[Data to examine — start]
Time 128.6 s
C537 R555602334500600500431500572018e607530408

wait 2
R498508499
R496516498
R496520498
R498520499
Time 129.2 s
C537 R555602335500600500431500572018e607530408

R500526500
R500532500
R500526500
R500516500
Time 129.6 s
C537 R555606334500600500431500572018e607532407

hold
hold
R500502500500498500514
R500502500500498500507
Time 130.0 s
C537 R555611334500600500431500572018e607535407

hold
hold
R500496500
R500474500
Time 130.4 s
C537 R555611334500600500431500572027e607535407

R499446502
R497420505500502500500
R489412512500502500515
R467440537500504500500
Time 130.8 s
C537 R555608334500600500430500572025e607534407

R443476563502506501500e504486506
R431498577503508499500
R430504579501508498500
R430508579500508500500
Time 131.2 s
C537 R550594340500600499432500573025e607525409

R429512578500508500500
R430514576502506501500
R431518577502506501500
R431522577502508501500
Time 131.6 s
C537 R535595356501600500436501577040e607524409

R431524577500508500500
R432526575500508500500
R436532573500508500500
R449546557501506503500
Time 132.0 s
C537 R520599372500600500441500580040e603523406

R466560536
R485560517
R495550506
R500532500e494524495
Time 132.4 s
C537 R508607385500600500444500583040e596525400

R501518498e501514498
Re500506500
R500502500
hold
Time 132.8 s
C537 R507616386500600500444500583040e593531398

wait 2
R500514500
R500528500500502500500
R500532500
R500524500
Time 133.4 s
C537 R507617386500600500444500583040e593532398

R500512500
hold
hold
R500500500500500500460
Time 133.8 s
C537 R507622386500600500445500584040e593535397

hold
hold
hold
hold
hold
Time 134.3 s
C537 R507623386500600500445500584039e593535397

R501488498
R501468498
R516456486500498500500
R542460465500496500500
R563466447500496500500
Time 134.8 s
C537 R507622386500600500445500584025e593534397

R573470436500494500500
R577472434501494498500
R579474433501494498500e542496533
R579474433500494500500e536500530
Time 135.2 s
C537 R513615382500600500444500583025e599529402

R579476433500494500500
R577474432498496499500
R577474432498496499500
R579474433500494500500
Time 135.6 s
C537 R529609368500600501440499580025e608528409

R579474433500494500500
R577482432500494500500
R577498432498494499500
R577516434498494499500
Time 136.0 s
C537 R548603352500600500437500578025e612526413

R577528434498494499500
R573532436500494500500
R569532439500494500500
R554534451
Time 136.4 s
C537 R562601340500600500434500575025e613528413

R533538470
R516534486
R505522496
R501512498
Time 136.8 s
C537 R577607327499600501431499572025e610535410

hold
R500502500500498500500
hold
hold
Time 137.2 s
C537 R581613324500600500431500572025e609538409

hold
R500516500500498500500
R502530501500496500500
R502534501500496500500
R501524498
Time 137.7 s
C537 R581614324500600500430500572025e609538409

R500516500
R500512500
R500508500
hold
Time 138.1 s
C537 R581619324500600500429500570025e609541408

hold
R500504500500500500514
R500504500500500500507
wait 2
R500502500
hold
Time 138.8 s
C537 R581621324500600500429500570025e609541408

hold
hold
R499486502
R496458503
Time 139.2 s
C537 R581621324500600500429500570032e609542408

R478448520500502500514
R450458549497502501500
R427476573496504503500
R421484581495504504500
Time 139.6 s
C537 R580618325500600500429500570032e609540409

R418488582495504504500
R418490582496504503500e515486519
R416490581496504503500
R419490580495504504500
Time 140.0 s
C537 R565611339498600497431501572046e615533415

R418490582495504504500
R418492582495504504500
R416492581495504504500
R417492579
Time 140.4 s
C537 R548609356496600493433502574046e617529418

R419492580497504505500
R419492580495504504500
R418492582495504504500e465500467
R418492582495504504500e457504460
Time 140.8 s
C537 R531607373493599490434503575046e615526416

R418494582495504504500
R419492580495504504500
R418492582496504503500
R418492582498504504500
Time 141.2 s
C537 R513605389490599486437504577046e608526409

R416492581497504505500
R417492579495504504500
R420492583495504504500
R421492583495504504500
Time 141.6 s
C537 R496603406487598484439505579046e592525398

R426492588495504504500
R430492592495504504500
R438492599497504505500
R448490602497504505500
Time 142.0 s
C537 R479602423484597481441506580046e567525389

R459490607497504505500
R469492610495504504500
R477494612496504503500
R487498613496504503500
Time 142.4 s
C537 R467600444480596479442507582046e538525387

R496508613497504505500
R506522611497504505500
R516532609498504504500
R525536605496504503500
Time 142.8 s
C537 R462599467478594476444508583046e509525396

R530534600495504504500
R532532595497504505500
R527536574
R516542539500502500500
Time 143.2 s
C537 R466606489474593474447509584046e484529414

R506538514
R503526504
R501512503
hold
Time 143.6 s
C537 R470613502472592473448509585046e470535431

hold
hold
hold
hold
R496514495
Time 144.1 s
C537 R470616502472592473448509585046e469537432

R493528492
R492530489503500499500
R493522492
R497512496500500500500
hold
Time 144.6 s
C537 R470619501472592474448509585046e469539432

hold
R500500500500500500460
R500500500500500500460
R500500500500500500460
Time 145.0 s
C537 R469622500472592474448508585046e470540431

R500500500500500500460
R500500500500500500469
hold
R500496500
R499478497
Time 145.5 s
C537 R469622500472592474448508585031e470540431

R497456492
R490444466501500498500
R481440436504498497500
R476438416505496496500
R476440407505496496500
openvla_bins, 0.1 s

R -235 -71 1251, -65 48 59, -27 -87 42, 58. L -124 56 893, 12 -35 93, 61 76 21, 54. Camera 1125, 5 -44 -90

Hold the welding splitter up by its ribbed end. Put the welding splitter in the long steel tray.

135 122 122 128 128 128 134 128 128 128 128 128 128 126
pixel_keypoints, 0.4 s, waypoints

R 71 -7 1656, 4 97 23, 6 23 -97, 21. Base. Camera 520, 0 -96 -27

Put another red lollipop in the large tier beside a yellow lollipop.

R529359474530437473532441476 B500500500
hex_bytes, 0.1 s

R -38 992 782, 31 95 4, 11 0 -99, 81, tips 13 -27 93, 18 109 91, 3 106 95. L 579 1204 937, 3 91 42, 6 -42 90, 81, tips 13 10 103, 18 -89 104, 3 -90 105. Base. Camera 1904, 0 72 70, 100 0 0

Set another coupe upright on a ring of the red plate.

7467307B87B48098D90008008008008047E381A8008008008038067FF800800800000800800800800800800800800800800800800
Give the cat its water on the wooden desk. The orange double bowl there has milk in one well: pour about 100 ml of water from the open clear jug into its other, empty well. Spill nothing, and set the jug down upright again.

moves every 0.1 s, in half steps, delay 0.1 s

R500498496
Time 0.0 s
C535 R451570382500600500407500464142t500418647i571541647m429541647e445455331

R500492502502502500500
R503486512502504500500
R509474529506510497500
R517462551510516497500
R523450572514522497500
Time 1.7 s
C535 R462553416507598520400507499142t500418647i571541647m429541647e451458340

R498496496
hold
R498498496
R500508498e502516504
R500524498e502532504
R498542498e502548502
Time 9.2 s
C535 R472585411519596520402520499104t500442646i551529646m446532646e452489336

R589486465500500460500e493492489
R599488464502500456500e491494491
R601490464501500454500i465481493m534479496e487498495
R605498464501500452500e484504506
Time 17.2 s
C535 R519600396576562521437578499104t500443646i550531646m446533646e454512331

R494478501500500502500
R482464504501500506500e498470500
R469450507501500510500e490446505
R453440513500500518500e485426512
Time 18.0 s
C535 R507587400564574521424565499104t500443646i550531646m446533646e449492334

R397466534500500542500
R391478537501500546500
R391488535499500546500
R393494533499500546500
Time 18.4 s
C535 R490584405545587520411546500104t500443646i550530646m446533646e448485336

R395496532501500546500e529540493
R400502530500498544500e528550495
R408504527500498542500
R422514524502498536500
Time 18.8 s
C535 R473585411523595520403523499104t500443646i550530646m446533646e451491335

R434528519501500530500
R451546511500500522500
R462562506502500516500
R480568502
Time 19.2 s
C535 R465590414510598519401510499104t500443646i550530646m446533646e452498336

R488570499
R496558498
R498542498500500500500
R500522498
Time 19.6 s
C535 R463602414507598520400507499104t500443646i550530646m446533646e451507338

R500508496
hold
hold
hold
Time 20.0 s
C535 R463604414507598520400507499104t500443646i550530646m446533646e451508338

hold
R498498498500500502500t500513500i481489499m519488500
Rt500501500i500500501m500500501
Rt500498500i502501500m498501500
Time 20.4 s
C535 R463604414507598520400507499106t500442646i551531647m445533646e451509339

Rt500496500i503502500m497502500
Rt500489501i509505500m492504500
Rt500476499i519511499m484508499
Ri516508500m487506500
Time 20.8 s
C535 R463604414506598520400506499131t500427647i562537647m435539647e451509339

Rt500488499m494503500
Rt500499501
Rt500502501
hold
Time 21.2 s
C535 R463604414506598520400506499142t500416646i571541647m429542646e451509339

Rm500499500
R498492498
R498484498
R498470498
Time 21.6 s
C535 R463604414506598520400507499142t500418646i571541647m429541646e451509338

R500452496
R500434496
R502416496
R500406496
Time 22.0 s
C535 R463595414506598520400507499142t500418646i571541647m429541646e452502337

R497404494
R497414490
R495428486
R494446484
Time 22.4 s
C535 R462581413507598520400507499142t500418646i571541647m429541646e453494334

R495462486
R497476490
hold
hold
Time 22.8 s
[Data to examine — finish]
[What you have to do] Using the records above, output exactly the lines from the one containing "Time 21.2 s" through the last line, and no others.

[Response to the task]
Time 21.2 s
C535 R463604414506598520400506499142t500416646i571541647m429542646e451509339

Rm500499500
R498492498
R498484498
R498470498
Time 21.6 s
C535 R463604414506598520400507499142t500418646i571541647m429541646e451509338

R500452496
R500434496
R502416496
R500406496
Time 22.0 s
C535 R463595414506598520400507499142t500418646i571541647m429541646e452502337

R497404494
R497414490
R495428486
R494446484
Time 22.4 s
C535 R462581413507598520400507499142t500418646i571541647m429541646e453494334

R495462486
R497476490
hold
hold
Time 22.8 s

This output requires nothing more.